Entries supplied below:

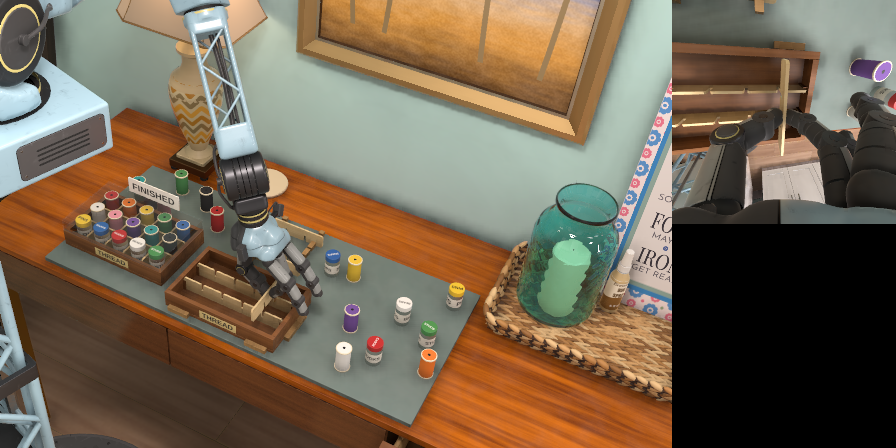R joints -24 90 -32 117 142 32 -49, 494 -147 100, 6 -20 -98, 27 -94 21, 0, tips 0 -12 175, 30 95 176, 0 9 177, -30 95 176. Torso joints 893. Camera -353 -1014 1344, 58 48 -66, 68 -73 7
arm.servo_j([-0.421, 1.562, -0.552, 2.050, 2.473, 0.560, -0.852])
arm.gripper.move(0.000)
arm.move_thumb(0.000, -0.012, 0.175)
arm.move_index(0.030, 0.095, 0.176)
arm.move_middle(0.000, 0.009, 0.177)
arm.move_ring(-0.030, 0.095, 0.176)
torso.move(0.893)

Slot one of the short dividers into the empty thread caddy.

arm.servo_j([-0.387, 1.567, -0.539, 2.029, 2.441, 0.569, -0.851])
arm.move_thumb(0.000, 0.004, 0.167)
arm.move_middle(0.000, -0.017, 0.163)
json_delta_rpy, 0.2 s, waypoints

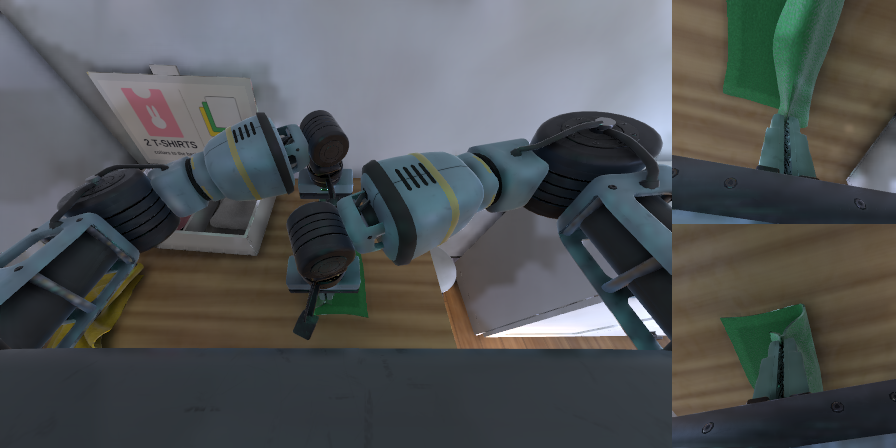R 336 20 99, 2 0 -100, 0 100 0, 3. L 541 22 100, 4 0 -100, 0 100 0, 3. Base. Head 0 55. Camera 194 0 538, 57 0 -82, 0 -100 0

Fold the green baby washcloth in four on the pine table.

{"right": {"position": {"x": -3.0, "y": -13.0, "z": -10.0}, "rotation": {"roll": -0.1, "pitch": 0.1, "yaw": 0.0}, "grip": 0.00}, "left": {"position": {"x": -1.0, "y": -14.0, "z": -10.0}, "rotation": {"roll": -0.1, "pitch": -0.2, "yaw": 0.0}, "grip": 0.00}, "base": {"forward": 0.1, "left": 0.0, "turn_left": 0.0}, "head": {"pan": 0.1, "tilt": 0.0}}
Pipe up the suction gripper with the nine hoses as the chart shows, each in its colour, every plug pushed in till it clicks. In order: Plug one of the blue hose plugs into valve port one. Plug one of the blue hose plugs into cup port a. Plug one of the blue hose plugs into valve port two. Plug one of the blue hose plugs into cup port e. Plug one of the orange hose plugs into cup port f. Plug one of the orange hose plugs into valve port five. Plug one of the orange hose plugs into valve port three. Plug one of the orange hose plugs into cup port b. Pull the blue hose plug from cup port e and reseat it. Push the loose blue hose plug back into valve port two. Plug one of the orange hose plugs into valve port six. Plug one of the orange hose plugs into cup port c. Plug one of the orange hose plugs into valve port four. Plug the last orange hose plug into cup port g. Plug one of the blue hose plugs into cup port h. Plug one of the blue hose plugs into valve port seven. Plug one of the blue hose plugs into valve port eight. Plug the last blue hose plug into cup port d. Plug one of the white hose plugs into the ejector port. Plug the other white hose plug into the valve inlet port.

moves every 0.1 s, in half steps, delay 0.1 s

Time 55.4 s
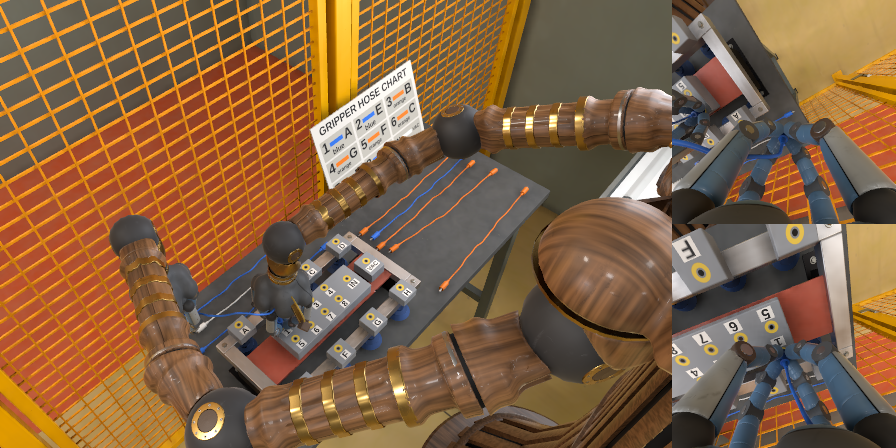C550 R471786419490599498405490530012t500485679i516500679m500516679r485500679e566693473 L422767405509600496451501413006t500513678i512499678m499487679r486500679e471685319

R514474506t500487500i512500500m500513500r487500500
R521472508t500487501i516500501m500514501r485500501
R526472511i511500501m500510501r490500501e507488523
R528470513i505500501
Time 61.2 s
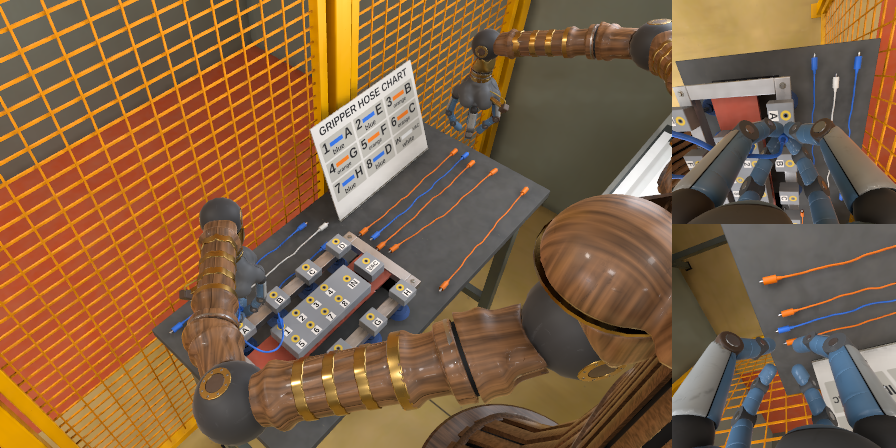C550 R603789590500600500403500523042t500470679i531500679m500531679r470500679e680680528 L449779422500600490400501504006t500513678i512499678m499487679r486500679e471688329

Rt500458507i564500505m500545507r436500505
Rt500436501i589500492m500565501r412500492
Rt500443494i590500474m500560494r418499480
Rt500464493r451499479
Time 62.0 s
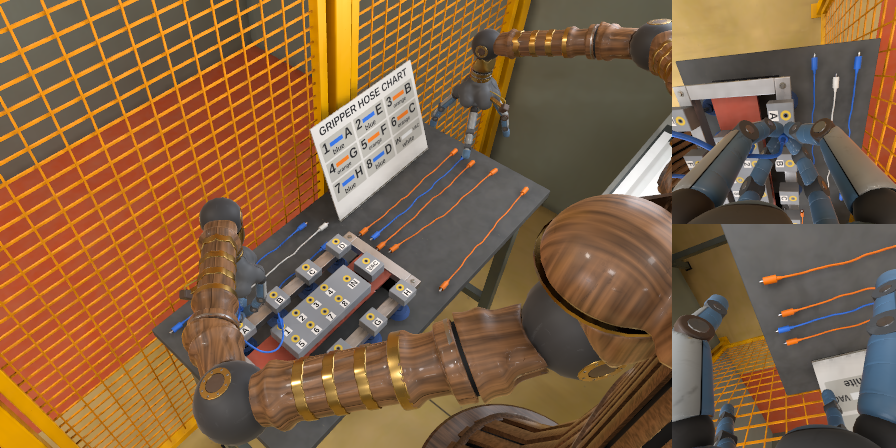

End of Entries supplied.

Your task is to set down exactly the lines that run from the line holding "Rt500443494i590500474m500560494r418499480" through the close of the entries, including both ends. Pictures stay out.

Rt500443494i590500474m500560494r418499480
Rt500464493r451499479
Time 62.0 s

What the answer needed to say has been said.